Es sei denn, sie können sich irgendwie in Ihr E-Mail-Konto einhacken zusätzlich zu Wenn Sie einen nahezu unkrackbaren Algorithmus entschlüsseln, haben Sie wirklich nichts zu befürchten.

Soll ich mein Master-Passwort ändern??

Ob Sie Ihr Master-Passwort ändern möchten oder nicht, hängt davon ab, wie paranoid oder unglücklich Sie sich fühlen. Wenn Sie der Meinung sind, dass Sie derjenige sind, der ein Pech hat, der sein Passwort von talentierten Hackern geknackt hat, die in der Lage sind, die 100.000 Round-Hash-Routine von LastPass und einen für Sie einzigartigen Salt-Code irgendwie zu entschlüsseln?

Wenn Sie sich um solche Dinge Sorgen machen, ändern Sie auf jeden Fall Ihr Passwort, um die Sicherheit zu gewährleisten. Es bedeutet, dass zumindest Ihr Salz und Haschisch in den Händen von Hackern nutzlos wird.

Es gibt jedoch Sicherheitsexperten, die überhaupt nicht betroffen sind, wie der Sicherheitsexperte Jeremi Gosney von der Structure Group, der den Reportern sagte:

“Der Standardwert liegt bei 5.000 Iterationen. Wir betrachten also mindestens 105.000 Iterationen. Ich habe für mich tatsächlich 65.000 Iterationen festgelegt, das heißt, insgesamt 165.000 Iterationen schützen meine Passwörter von Diceware. Also nein, ich schwöre definitiv nicht gegen diese Verletzung. Ich fühle mich nicht einmal gezwungen, mein Master-Passwort zu ändern.”

Das einzig wahre Problem, das Sie wegen dieses Datenschutzverstoßes haben sollten, ist, dass Hacker jetzt Ihre E-Mail-Adresse haben, die sie für Massenphishing-Expeditionen verwenden könnten, um zu versuchen, Menschen dazu zu überreden, ihre verschiedenen Kontopasswörter aufzugeben - oder vielleicht tun sie etwas banal all diese Benutzer-E-Mails an Spammer auf dem Schwarzmarkt zu verkaufen.

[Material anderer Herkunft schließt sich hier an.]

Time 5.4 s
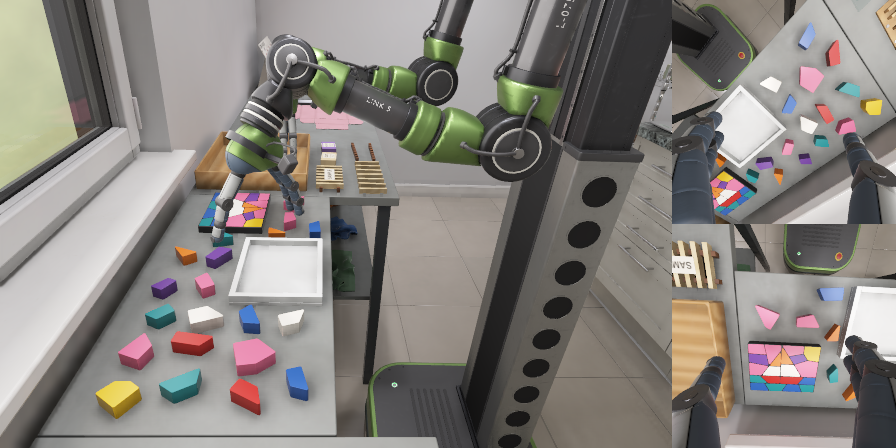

Unter dem Strich bleibt das Risiko durch diese Sicherheitsverletzung dank der überwältigenden Sicherheit des LastPass-Systems minimal. Der gesunde Menschenverstand besagt jedoch, dass jedes Mal, wenn Hacker Ihre Kontodaten abgerufen haben - auch wenn sie durch Tausende von fortgeschrittenen kryptografischen Iterationen geschützt sind - es immer gut ist, Ihr Master-Passwort zu ändern, auch wenn es sich um ein sicheres Gefühl handelt.

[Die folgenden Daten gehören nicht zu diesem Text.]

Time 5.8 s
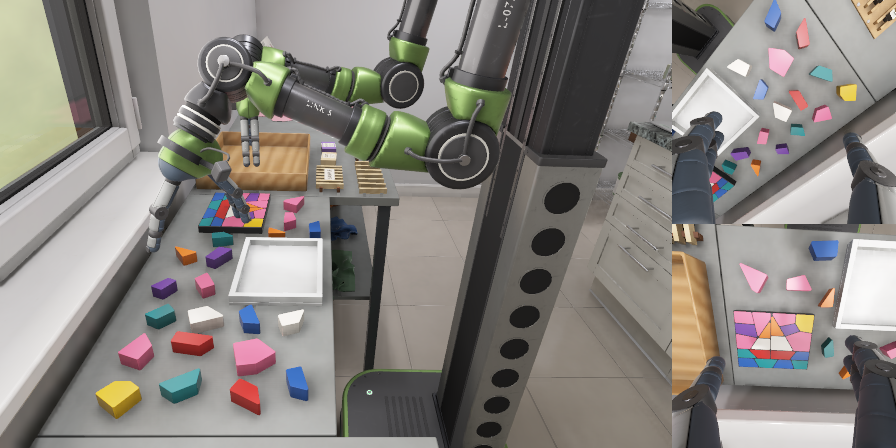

Hat die LastPass-Sicherheitsverletzung Sie sehr beunruhigt über die Sicherheit von LastPass oder sind Sie zuversichtlich, dass Ihr Konto dort sicher ist? Teilen Sie Ihre Gedanken und Bedenken in den Kommentaren unten mit.

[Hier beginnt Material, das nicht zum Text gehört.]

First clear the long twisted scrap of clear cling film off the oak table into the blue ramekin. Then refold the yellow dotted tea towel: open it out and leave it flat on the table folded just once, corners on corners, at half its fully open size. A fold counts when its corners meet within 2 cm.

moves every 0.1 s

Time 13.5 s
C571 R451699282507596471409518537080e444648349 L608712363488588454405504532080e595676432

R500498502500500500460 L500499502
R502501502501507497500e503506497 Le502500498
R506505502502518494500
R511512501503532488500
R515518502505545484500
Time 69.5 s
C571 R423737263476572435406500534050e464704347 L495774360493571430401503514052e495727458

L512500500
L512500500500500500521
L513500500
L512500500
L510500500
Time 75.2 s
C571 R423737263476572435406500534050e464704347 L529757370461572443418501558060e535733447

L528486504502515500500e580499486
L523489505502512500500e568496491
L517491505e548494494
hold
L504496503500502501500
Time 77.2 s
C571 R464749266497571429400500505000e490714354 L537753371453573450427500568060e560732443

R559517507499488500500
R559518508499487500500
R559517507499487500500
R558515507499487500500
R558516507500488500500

Bildnachweise: Sicherheitsschloss über Shutterstock, Csehak Szabolcs über Shutterstock, Bastian Weltjen über Shutterstock, McIek über Shutterstock, GlebStock über Shutterstock, Benoit Daoust über Shutterstock

Erfahren Sie mehr über LastPass, Online Security und Password Manager.